Though he feels a bit put out, Doctor Strange allows the Valkyrie to stay at the Sanctum Sanctorum until she can figure out what to do with herself. Bereft of any memories or clear sense of identity, the Valkyrie is hesitant to strike out on her own. Discreetly, Strange also investigates the possibility of undoing Barbara’s transformation, but is unable to find the answer. However, he is gladdened when Clea begins spending more and more time with him at the Sanctum Sanctorum, oblivious to the fact that she is motivated primarily by jealousy. Though the Valkyrie is beautiful, Strange is not in the least attracted to her, and devotes most of his time to the Black Knight’s grim fate. Towards the end of the month, the Sub-Mariner pays him a visit to check on his progress and watches as Strange fails again to break the Enchantress’ spell.

December 1965 – After several awkward weeks, Doctor Strange encourages the Valkyrie to move on and decide what to do with her life. He convinces her that she should begin by building friendships with the Hulk and the Sub-Mariner, and gives her two mystic crystals that will lead her to them. Aware of Clea’s negative attitude toward her, the Valkyrie takes the crystals and flies off on Aragorn. Once she has departed, Strange and Clea are finally able to openly discuss their feelings for each other, and to address the issues in their relationship that have kept them apart. They come to a new understanding, and for the first time in over a year, Doctor Strange feels his life is back on track.

Later, the Valkyrie returns with the Sub-Mariner to report to Doctor Strange on their encounter with the Omegatron, which nearly destroyed the world after Strange had inadvertently weakened the time-slowing spell he had cast back in February. Strange curses himself for a novice, but is relieved that, along with the Hulk and the Sub-Mariner’s cousin Namorita, they had managed to destroy the doomsday device in the nick of time. However, while the Valkyrie and Namor are telling their tale, the Sanctum Sanctorum is suddenly sealed within a mystic barrier. The house is then attacked by Cyrus Black, a minor sorcerer Strange had encountered several years ago, and his army of underlings. After the force field is shattered by the approach of the Silver Surfer, the Defenders easily rout Black and his thugs. Unfortunately, the villains manage to escape when some stray bolts of bedevilment threaten to crumble the Black Knight’s petrified form. After introductions are made, the Silver Surfer invites the Valkyrie to accompany him on a tour of the planet. Namor invites himself along and they depart, leaving Doctor Strange to his studies.
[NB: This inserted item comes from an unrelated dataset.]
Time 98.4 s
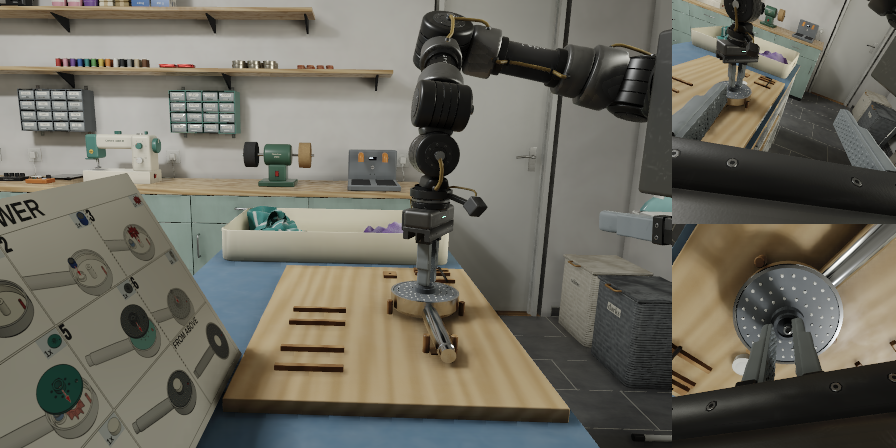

Doctor Strange is consulting the Orb of Agamotto when his friends return about a week later to tell him of their travels. Suddenly, they are beset by a succession of monstrous demons that appear out of nowhere and vanish into nothingness as soon as they are defeated. The instigator of these attacks is revealed when Cyrus Black materializes among them, now possessing an idealized form. As Black unleashes powerful magics, Doctor Strange is bewildered by his inability to fight back. However, when Namor realizes how unreal the situation is, the spell is suddenly broken. Cyrus Black fades into nothingness, and the Sanctum Sanctorum returns to normal. Doctor Strange theorizes that reality had somehow been altered by Black’s unconscious mind, and when Namor convinced the wizard his dream was not real, the spell could no longer be maintained. After dinner, the Silver Surfer and the Sub-Mariner depart, but Strange reluctantly agrees to allow the Valkyrie to continue staying with him until she can sort out some of the mysteries of her existence. Now more secure in their relationship, Clea feels less threatened by the Valkyrie, and the previous tension in the house does not return. Doctor Strange at last feels ready to face whatever challenges the new year may bring.
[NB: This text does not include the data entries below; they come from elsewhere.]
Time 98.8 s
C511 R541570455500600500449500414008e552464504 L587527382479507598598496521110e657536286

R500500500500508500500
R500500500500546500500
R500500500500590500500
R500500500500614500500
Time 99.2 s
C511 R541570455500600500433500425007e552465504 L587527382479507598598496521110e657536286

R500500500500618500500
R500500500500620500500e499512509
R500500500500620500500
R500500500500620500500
January 1965 – Stephen Strange presents a classic case of Post-Traumatic Stress Disorder resulting from his imprisonment and torture at the hands of the extradimensional demons known as the Undying Ones. The results would prove to be far-reaching and life-changing. He returns from self-imposed retirement in the back-up story included in Marvel Feature #1.
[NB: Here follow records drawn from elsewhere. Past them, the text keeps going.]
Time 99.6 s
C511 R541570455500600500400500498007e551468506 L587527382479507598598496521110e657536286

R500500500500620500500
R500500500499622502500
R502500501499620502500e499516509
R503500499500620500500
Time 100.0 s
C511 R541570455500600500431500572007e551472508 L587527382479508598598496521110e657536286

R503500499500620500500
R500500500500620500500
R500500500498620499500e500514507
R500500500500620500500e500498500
February 1965 – The Defenders face their first crisis as a team in the main story in Marvel Feature #1. Namor, the Hulk, and the Silver Surfer had worked together the previous December to prevent a dangerous new weather-controlling machine from being activated, as seen in Sub-Mariner #34–35.

MarchSeptember 1965 – The Ancient One indicated it would not be easy or quick for Stephen Strange to regain complete command of his occult powers, and his lengthy retraining period represents another Untold Tale of the Original Marvel Universe. While Strange would soon overcome his PTSD, it would be a long time before he exhibited the cool confidence seen in his earliest stories. When Sara Wolfe is introduced in Doctor Strange v.2 #38, she is described as “an old, dear friend.” As that story falls several years later on my OMU timeline, this seems like the ideal placement for their first meeting.

October 1965 – Doctor Strange teams up with Spider-Man once again in Amazing Spider-Man #109. Chronological analysis reveals that the first part of the story in Marvel Feature #3 actually occurs before the Rutland, Vermont Halloween Parade story shown in the previous issue. Doctor Strange is likely unaware of all the other weirdness going on in Rutland on that particular night.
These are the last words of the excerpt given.